Unfortunately, Eddie, I'm not entirely sure what is going on with your situation. According to the code, the non-existing PCI device should be removed from the pci_devices table when the PCI manager notices the PCI device is no longer on the local host...

On 07/09/2017 08:36 PM, Eddie Yen wrote:
Hi there,

Does the information already enough or need additional items?

Thanks,
Eddie.

2017-07-07 10:49 GMT+08:00 Eddie Yen <missile0...@gmail.com <mailto:missile0...@gmail.com>>:

    Sorry,

    Re-new the nova-compute log after remove "1002:68c8" and restart
    nova-compute.
    http://paste.openstack.org/show/qUCOX09jyeMydoYHc8Oz/
    <http://paste.openstack.org/show/qUCOX09jyeMydoYHc8Oz/>

    2017-07-07 10:37 GMT+08:00 Eddie Yen <missile0...@gmail.com
    <mailto:missile0...@gmail.com>>:

        Hi Jay,

        Below are few logs and information you may want to check.



        I wrote GPU inforamtion into nova.conf like this.

        pci_passthrough_whitelist = [{ "product_id":"0ff3",
        "vendor_id":"10de"}, { "product_id":"68c8", "vendor_id":"1002"}]

        pci_alias = [{ "product_id":"0ff3", "vendor_id":"10de",
        "device_type":"type-PCI", "name":"k420"}, { "product_id":"68c8",
        "vendor_id":"1002", "device_type":"type-PCI", "name":"v4800"}]


        Then restart the services.

        nova-compute log when insert new GPU device info into nova.conf
        and restart service:
        http://paste.openstack.org/show/z015rYGXaxYhVoafKdbx/
        <http://paste.openstack.org/show/z015rYGXaxYhVoafKdbx/>

        Strange is, the log shows that resource tracker only collect
        information of new setup GPU, not included the old one.


        But If I do some actions on the instance contained old GPU, the
        tracker will get both GPU.
        http://paste.openstack.org/show/614658/
        <http://paste.openstack.org/show/614658/>

        Nova database shows correct information on both GPU
        http://paste.openstack.org/show/8JS0i6BMitjeBVRJTkRo/
        <http://paste.openstack.org/show/8JS0i6BMitjeBVRJTkRo/>



        Now remove ID "1002:68c8" from nova.conf and compute node, and
        restart services.

        The pci_passthrough_whitelist and pci_alias only keep
        "10de:0ff3" GPU info.

        pci_passthrough_whitelist = { "product_id":"0ff3",
        "vendor_id":"10de" }

        pci_alias = { "product_id":"0ff3", "vendor_id":"10de",
        "device_type":"type-PCI", "name":"k420" }


        nova-compute log shows resource tracker report node only have
        "10de:0ff3" PCI resource
        http://paste.openstack.org/show/VjLinsipne5nM8o0TYcJ/
        <http://paste.openstack.org/show/VjLinsipne5nM8o0TYcJ/>

        But in Nova database, "1002:68c8" still exist, and stayed in
        "Available" status.

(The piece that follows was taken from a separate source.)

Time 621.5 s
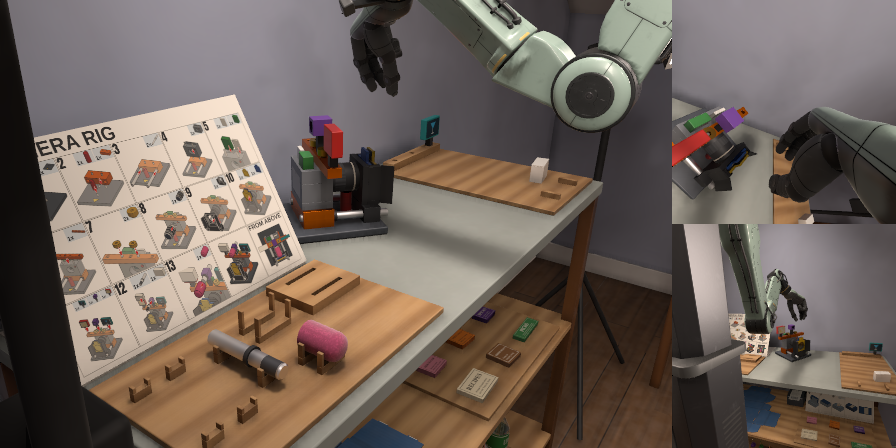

Even "deleted" value shows not zero.
        http://paste.openstack.org/show/SnJ8AzJYD6wCo7jslIc2/
        <http://paste.openstack.org/show/SnJ8AzJYD6wCo7jslIc2/>


        Many thanks,
        Eddie.

        2017-07-07 9:05 GMT+08:00 Eddie Yen <missile0...@gmail.com
        <mailto:missile0...@gmail.com>>:

            Uh wait,

            Is that possible it still shows available if PCI device
            still exist in the same address?

            Because when I remove the GPU card, I replace it to a SFP+
            network card in the same slot.
            So when I type lspci the SFP+ card stay in the same address.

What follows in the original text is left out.